Com mais cadeiras no auditório ocupadas do que o normal e com uma audiência na internet quatro vezes superior às sessões de costume, a Câmara votou, após quase 30 dias de tramitação, a Proposta de Emenda à Lei Orgânica, que focava o fim do voto secreto.

A votação culminou na rejeição da proposta, ou seja, a Lei Orgânica permanecerá como está, permitindo o uso do voto secreto nas situações previstas no regimento.

Para que a proposta fosse aprovada, eram necessários seis votos a favor dos nove vereadores. A votação terminou com cinco favoráveis e quatro contrários.
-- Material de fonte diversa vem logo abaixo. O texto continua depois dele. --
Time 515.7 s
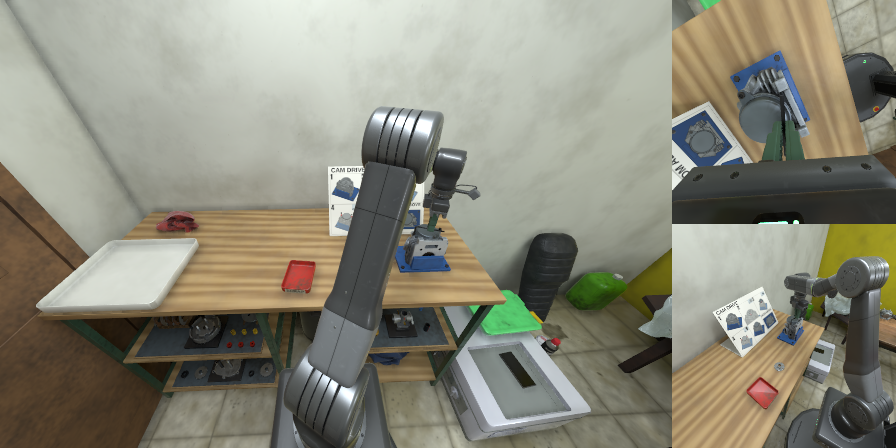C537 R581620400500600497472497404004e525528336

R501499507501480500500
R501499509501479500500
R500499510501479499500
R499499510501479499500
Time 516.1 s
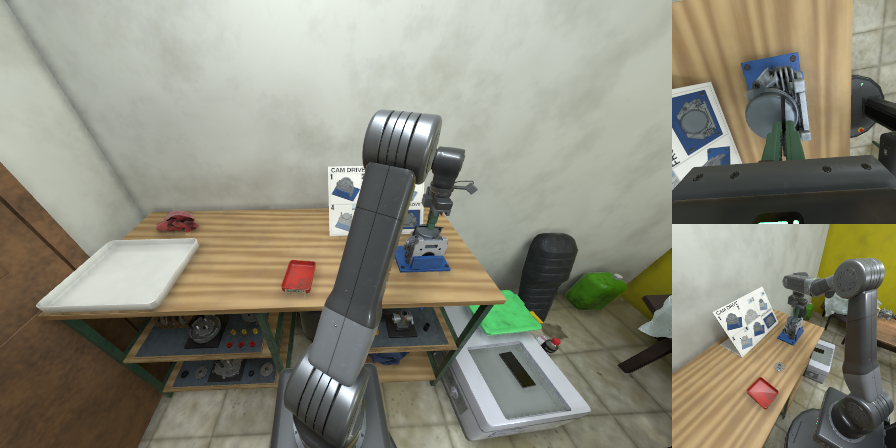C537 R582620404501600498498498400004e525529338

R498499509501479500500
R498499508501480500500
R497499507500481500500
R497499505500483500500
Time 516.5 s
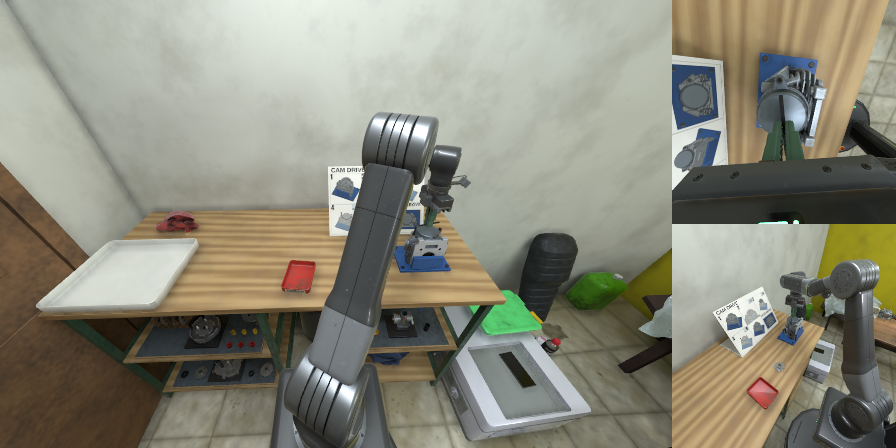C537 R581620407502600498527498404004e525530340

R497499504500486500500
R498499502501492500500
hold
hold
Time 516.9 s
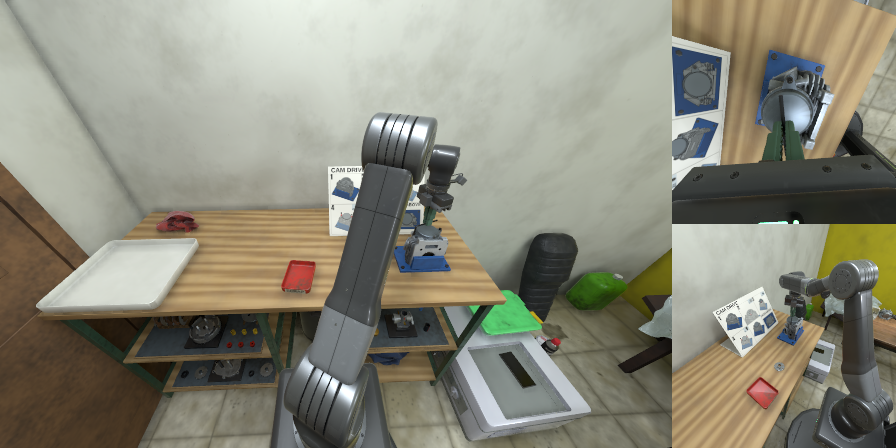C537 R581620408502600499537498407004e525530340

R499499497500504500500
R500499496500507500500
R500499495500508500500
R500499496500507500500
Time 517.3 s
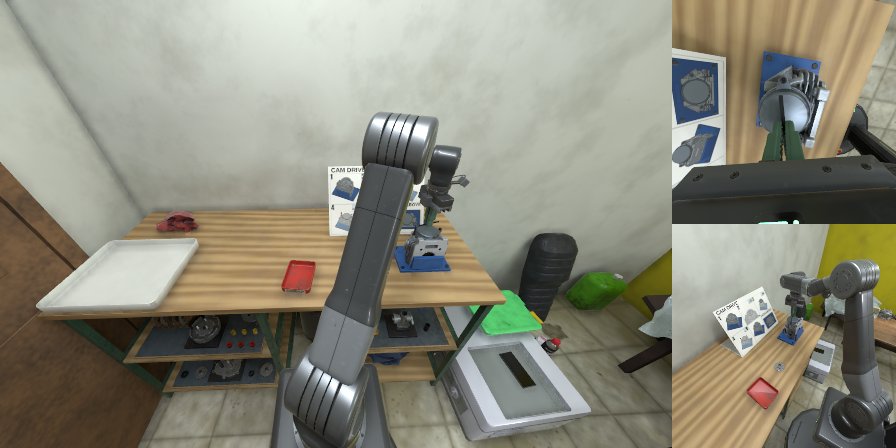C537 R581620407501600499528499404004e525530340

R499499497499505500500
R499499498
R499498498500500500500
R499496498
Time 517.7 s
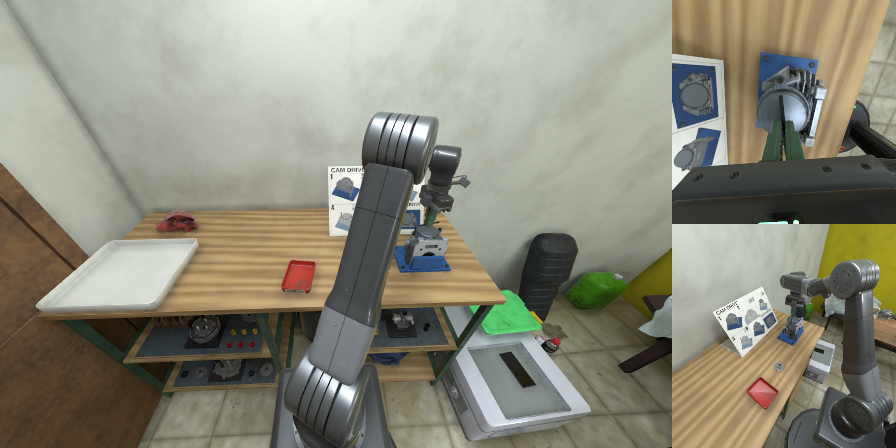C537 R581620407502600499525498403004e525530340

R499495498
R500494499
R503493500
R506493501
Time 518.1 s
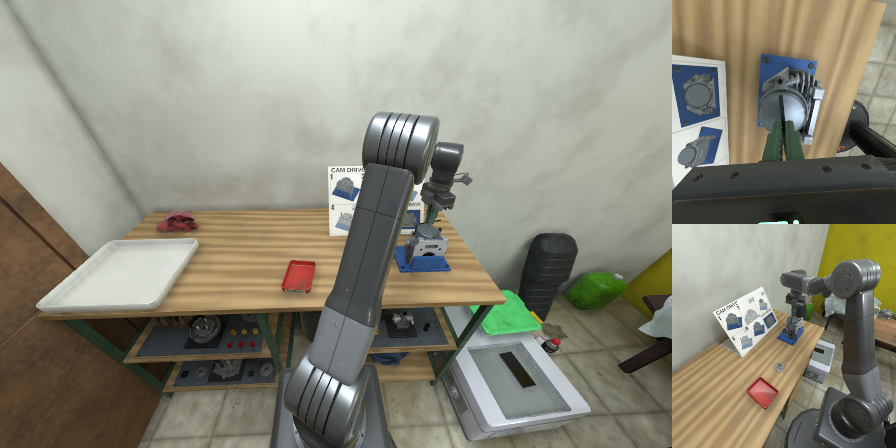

  • Antonio Carlos Contezini - PSDB: Favorável

  • Cirlene Maria Candido (Gi) - PSD: Contrária

  • Diomar Sadlowski (Cuco) - PT: Favorável

  • Gilmar Florentino da Silva - PMDB: Favorável

  • Jair Back - PSDB: Favorável

  • Jonny Mary Machado - PP: Contrário

  • Sidnei Florêncio - PP: Contrário

  • Valmir Saquetti - PSD: Contrário

  • Veroni Alves - PSDB: Favorável


Como funciona o voto secreto

Atualmente, no caso de algum julgamento, como a conduta de vereador ou algum ato irregular cometido pelo prefeito, vice-prefeito ou ainda ex-prefeito (caso esteja sendo julgado por algum ato cometido durante seu mandato), os vereadores têm o direito de votar secretamente, sendo impossível identificar posteriormente o voto de cada um.

Outra situação que esconde o voto do parlamentar é a eleição dos membros da Mesa Diretora, ou seja, o Presidente da casa, vice, 1º e 2º Secretário. Decretos legislativos voltados à concessão de honrarias e denominações de vias e logradouros públicos, também são votados através de voto secreto.

Em outras situações o voto é, obrigatoriamente, público. E mesmo nas situações onde o voto é secreto, nada impede o parlamentar de declarar qual sua posição quanto à votação.